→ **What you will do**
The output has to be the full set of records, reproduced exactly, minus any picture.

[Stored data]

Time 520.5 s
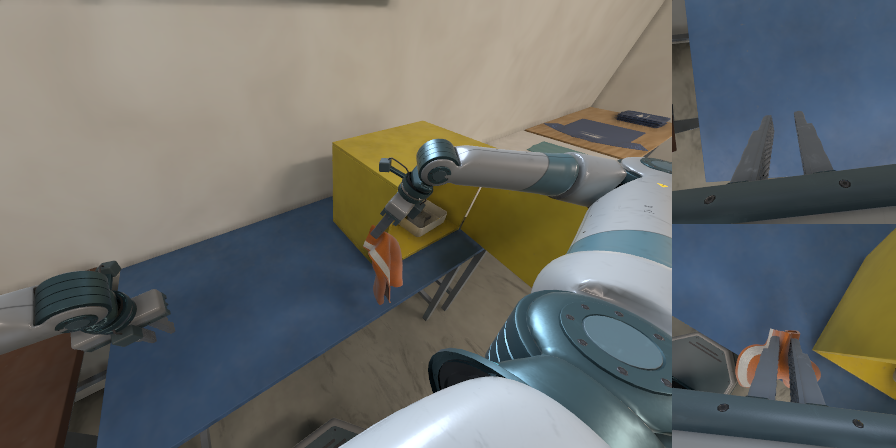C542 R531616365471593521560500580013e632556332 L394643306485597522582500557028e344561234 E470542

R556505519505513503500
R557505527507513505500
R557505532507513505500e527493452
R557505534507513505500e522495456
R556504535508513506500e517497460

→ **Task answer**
Time 520.5 s
C542 R531616365471593521560500580013e632556332 L394643306485597522582500557028e344561234 E470542

R556505519505513503500
R557505527507513505500
R557505532507513505500e527493452
R557505534507513505500e522495456
R556504535508513506500e517497460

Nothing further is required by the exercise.